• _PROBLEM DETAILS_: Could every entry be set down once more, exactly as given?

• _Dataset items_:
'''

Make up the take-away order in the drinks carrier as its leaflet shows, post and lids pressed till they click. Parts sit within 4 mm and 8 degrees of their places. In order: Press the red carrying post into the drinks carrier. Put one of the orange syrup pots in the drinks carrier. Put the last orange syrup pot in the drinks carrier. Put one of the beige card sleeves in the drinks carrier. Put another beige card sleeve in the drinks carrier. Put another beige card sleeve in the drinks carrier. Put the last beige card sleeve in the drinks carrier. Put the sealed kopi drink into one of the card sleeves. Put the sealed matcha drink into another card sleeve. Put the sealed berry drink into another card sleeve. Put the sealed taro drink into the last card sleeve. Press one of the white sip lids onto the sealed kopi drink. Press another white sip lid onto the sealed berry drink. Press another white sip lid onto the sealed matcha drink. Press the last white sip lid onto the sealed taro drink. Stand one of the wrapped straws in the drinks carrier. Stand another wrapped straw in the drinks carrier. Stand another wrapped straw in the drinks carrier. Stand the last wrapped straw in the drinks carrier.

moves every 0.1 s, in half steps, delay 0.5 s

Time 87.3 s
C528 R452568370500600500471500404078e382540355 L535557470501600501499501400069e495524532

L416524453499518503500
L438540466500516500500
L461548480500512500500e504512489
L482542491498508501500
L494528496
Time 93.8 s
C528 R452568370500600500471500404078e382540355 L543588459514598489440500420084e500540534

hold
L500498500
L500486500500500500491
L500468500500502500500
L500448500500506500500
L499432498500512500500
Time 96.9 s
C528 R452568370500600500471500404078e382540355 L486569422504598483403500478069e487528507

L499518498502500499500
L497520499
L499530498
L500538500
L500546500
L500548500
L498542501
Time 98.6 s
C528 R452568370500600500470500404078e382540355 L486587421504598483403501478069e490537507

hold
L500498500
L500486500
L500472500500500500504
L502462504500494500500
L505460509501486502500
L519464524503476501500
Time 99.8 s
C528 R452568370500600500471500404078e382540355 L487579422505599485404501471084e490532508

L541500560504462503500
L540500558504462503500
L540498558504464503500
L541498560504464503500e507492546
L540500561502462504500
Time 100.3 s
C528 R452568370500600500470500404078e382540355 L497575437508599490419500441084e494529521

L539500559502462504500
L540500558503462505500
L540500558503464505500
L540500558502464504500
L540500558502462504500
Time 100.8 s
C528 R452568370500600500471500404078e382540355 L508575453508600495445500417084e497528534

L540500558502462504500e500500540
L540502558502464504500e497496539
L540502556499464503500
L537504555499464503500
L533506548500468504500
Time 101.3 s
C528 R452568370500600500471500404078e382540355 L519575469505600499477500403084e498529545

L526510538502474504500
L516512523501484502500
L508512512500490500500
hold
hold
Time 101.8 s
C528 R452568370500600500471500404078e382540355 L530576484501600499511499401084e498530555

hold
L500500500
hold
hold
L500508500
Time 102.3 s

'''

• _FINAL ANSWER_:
Make up the take-away order in the drinks carrier as its leaflet shows, post and lids pressed till they click. Parts sit within 4 mm and 8 degrees of their places. In order: Press the red carrying post into the drinks carrier. Put one of the orange syrup pots in the drinks carrier. Put the last orange syrup pot in the drinks carrier. Put one of the beige card sleeves in the drinks carrier. Put another beige card sleeve in the drinks carrier. Put another beige card sleeve in the drinks carrier. Put the last beige card sleeve in the drinks carrier. Put the sealed kopi drink into one of the card sleeves. Put the sealed matcha drink into another card sleeve. Put the sealed berry drink into another card sleeve. Put the sealed taro drink into the last card sleeve. Press one of the white sip lids onto the sealed kopi drink. Press another white sip lid onto the sealed berry drink. Press another white sip lid onto the sealed matcha drink. Press the last white sip lid onto the sealed taro drink. Stand one of the wrapped straws in the drinks carrier. Stand another wrapped straw in the drinks carrier. Stand another wrapped straw in the drinks carrier. Stand the last wrapped straw in the drinks carrier.

moves every 0.1 s, in half steps, delay 0.5 s

Time 87.3 s
C528 R452568370500600500471500404078e382540355 L535557470501600501499501400069e495524532

L416524453499518503500
L438540466500516500500
L461548480500512500500e504512489
L482542491498508501500
L494528496
Time 93.8 s
C528 R452568370500600500471500404078e382540355 L543588459514598489440500420084e500540534

hold
L500498500
L500486500500500500491
L500468500500502500500
L500448500500506500500
L499432498500512500500
Time 96.9 s
C528 R452568370500600500471500404078e382540355 L486569422504598483403500478069e487528507

L499518498502500499500
L497520499
L499530498
L500538500
L500546500
L500548500
L498542501
Time 98.6 s
C528 R452568370500600500470500404078e382540355 L486587421504598483403501478069e490537507

hold
L500498500
L500486500
L500472500500500500504
L502462504500494500500
L505460509501486502500
L519464524503476501500
Time 99.8 s
C528 R452568370500600500471500404078e382540355 L487579422505599485404501471084e490532508

L541500560504462503500
L540500558504462503500
L540498558504464503500
L541498560504464503500e507492546
L540500561502462504500
Time 100.3 s
C528 R452568370500600500470500404078e382540355 L497575437508599490419500441084e494529521

L539500559502462504500
L540500558503462505500
L540500558503464505500
L540500558502464504500
L540500558502462504500
Time 100.8 s
C528 R452568370500600500471500404078e382540355 L508575453508600495445500417084e497528534

L540500558502462504500e500500540
L540502558502464504500e497496539
L540502556499464503500
L537504555499464503500
L533506548500468504500
Time 101.3 s
C528 R452568370500600500471500404078e382540355 L519575469505600499477500403084e498529545

L526510538502474504500
L516512523501484502500
L508512512500490500500
hold
hold
Time 101.8 s
C528 R452568370500600500471500404078e382540355 L530576484501600499511499401084e498530555

hold
L500500500
hold
hold
L500508500
Time 102.3 s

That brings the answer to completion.